On Sept. 14, UNC's history department announced it would pause graduate student admissions for the 2021 cycle. The decision — made so the program can financially “prioritize those who are already in our program” amid the COVID-19 pandemic and potential state budget cuts — caught many graduate students in the department off guard. Both concerns and support for the decision center narratives of scarcity that haunt higher education today.
Some faculty are worried that course offerings will be reduced without enough graduate students in their field, or that interrupting the tradition of graduate education will disrupt department culture and values. Colleagues elsewhere share warning stories of departments becoming less racially and economically diverse after shrinking acceptance rates due to embedded bias in the graduate admission process.
Many faculty and graduate students appreciate the decision to finally reduce the number of teaching assistants forced to share ever-declining department funds and compete for non-existent tenure track jobs.
What’s clear right now is that our department, and academia as a whole, is confronting twinned financial and moral crises. But these crises have been evolving for years, and will not end with cutting graduate recruitment.
As a graduate worker in the department reflecting on my four years of agitating for higher stipends, I am mostly concerned about how our department came to this decision, and how it relates to existing wealth and power differentials within academia.

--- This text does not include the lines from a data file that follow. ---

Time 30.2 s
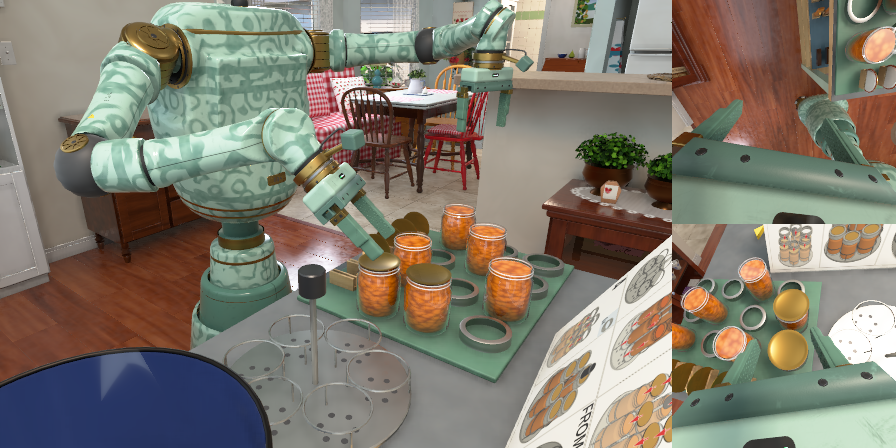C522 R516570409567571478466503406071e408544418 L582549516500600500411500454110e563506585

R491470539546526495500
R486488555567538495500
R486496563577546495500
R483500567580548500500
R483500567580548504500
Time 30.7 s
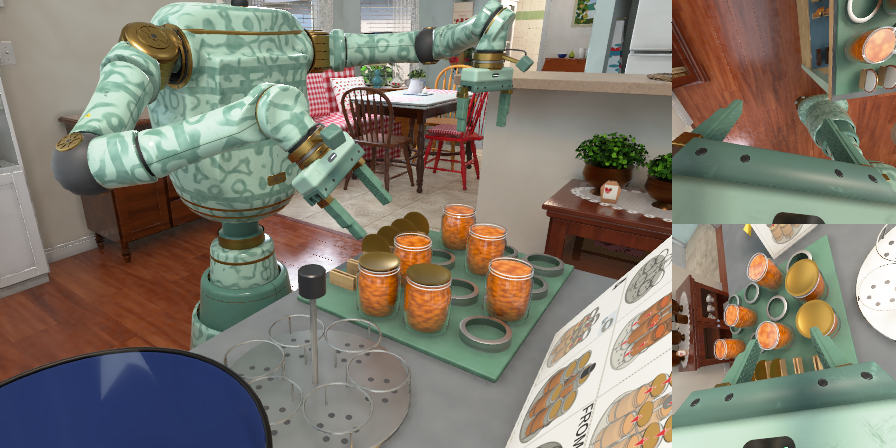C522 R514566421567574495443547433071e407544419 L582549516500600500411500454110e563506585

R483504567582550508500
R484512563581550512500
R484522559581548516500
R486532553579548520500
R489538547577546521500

In a town hall meeting two days after the decision, faculty leadership attempted to lay out the departmental finances and graduate funding mechanisms. Teaching assistants, they explained, are meant to be paid by the instructional budget from the College of Arts and Sciences. Yet the College of Arts and Sciences — facing its own budget shortfalls — sends only enough money to pay half of us.
So, they have to make up the rest through other forms of department money. Taking money from endowed invested funds would be prohibitively expensive to use because the department would then have to pay our tuition. Likewise, tuition remission, a funding source outside of the department’s control, is too unreliable to plan for. So in the end, savings from faculty on fellowship or leave cover the TA stipends not paid for by the instructional budget.

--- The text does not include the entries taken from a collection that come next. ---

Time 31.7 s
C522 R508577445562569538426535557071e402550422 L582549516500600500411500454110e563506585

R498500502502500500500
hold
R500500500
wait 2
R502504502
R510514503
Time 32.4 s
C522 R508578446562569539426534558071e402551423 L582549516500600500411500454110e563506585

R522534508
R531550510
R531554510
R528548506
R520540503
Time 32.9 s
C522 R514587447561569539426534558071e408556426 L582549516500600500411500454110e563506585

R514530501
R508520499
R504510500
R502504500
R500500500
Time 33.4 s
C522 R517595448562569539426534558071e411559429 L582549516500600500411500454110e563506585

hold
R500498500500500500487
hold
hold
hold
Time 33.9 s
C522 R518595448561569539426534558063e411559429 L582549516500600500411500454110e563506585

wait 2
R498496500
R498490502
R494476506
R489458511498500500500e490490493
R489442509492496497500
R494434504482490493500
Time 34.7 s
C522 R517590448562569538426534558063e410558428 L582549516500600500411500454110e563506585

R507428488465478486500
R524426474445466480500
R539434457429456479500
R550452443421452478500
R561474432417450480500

But don’t get confused and conflate faculty and TA payment sources, because faculty salary comes from a completely different source than the instructional budget. And it’s crucial that we don’t go in the red, because then the University may take control over funds and threaten everyone’s jobs.

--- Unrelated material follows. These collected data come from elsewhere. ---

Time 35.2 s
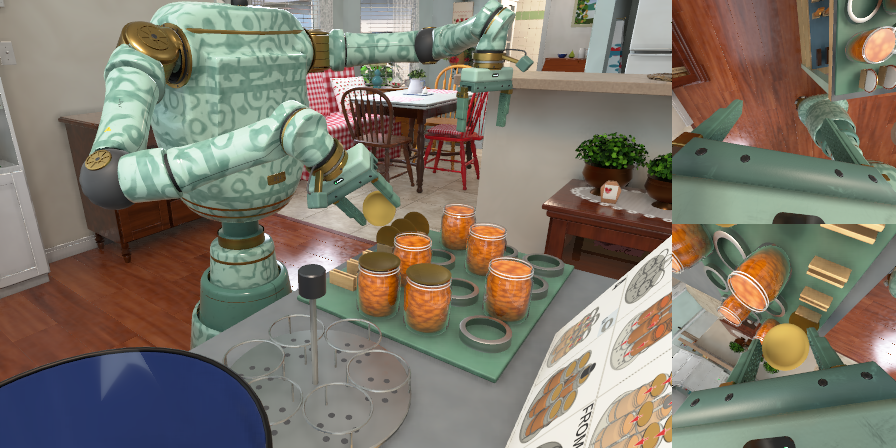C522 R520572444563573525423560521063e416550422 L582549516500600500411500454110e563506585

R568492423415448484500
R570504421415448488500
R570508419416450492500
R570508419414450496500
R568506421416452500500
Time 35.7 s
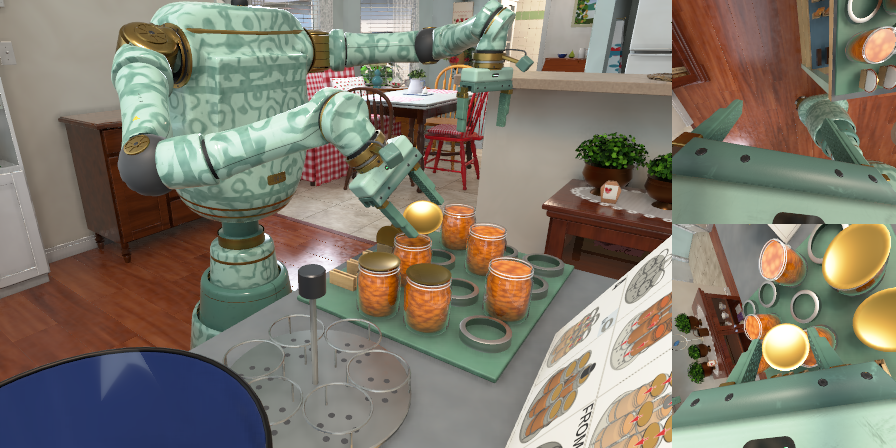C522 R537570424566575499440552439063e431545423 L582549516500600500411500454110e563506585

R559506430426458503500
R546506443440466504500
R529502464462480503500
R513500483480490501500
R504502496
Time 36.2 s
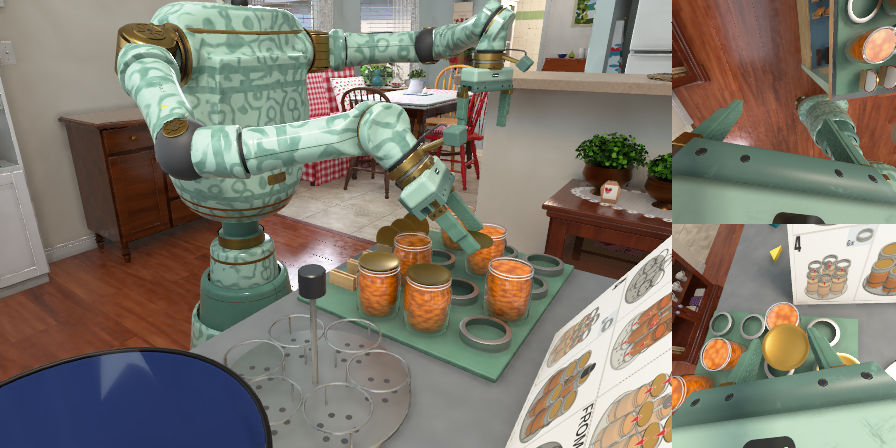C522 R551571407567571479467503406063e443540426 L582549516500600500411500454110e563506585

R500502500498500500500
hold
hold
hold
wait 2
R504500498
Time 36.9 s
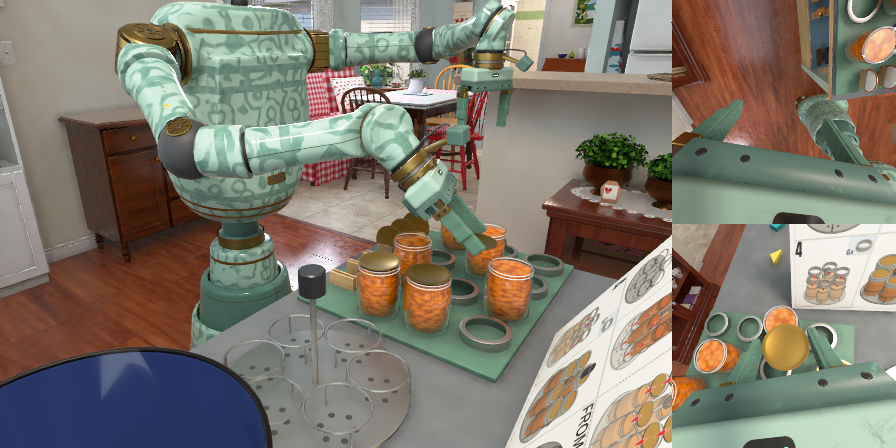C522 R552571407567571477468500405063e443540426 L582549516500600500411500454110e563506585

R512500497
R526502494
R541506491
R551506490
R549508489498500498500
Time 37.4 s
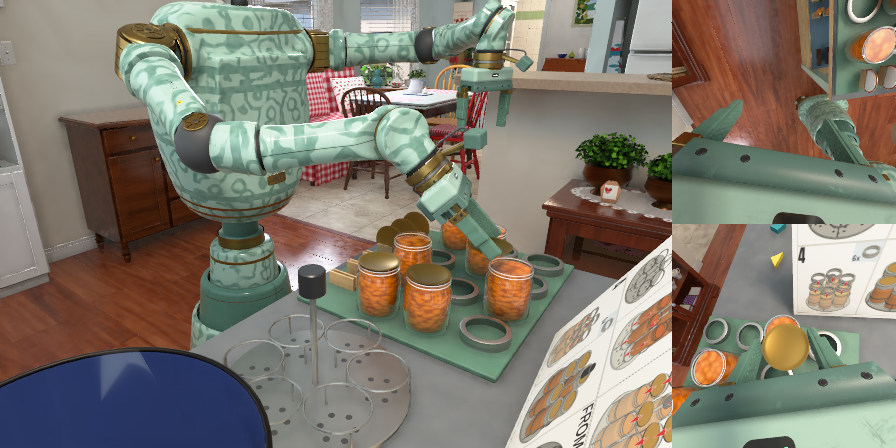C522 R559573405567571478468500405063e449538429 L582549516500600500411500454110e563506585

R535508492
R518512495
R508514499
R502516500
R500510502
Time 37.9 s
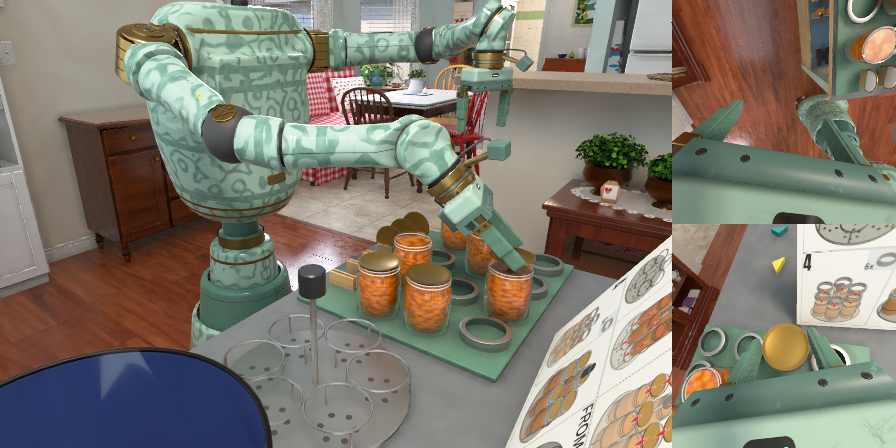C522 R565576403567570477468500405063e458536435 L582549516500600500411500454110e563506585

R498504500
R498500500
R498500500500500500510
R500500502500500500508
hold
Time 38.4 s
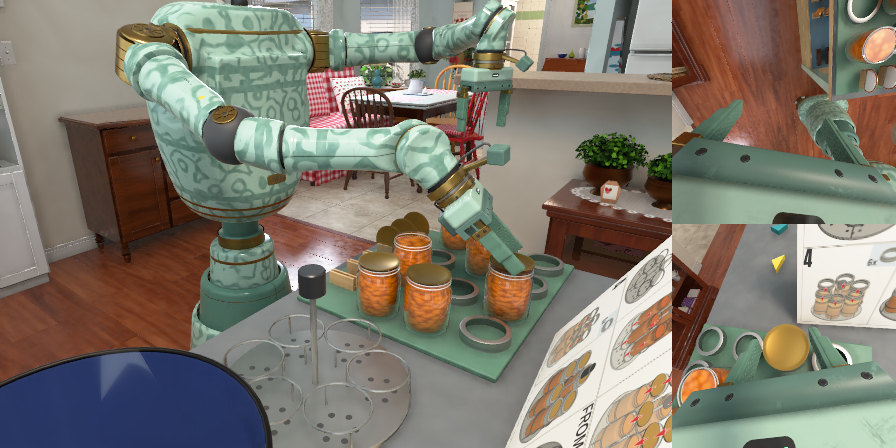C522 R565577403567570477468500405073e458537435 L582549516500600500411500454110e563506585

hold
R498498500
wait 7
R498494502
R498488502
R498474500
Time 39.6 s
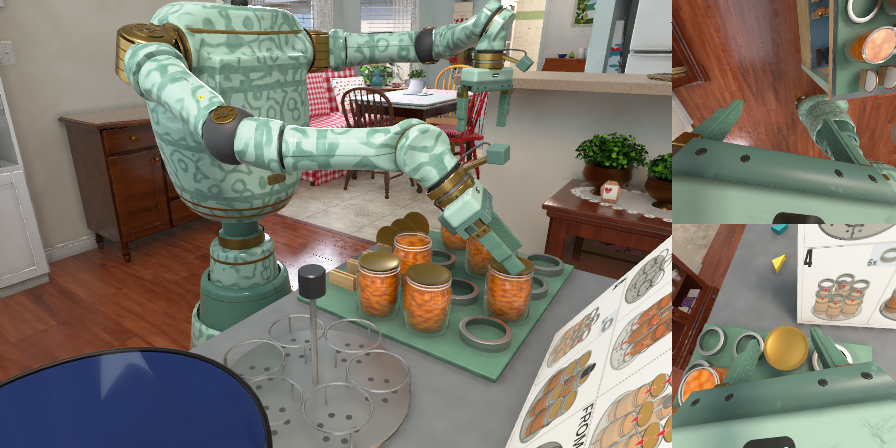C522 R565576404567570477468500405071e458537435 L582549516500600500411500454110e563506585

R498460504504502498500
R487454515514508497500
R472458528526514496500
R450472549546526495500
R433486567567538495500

This isn’t the first time graduate students have brought up concerns about how the history department’s budget is allocated. It’s also not the first time the history department has arrived at the conclusion that stipends cannot feasibly be raised, though the circumstances (and budget) were different.
Graduate students were told two years ago — before this budget crisis — that our suggestions to increase our stipends by reducing incoming cohorts was untenable because it would actually reduce the department’s course offerings, which would reduce the number of TAs the department needs — and, in turn, instructional budget. Two years later, we’re told that they’ve always had to find work for us to do each semester.
So I’m struggling to follow as well.
However complicated and impenetrable departmental budgets are for everyone, there are some things we know full well. Chancellor Kevin Guskiewicz makes over half a million dollars a year, and the highest-paid faculty members in our department earn six-figure salaries as well. Meanwhile, campus staff, international graduate students and undergraduate resident assistants have been furloughed in the middle of a deadly pandemic and economic crisis.
Any ethical collective response to a departmental budget crisis has to involve a level of transparency, humanity and a radical imagination that we graduate students — at least in history — have yet to witness from this University. Making decisions without input from the lowest-paid workers as tuition and administrative salaries continue to soar only perpetuates the financial priorities that got us here in the first place.
Most importantly, none of us can continue to accept that the invisible hand of budget structures — not administrative decisions — decide whose teaching and research labor is worth nearly $10,000 below the Orange County living wage and whose is worth two, three or 10 times North Carolina’s median household income.
Without addressing the graduate funding crisis in conversation with the stark wealth inequality on our own campus, graduate school will cease to be an option for the increasingly diverse college graduates, and graduate students already in programs will be divided between those who live in poverty and those with independent wealth.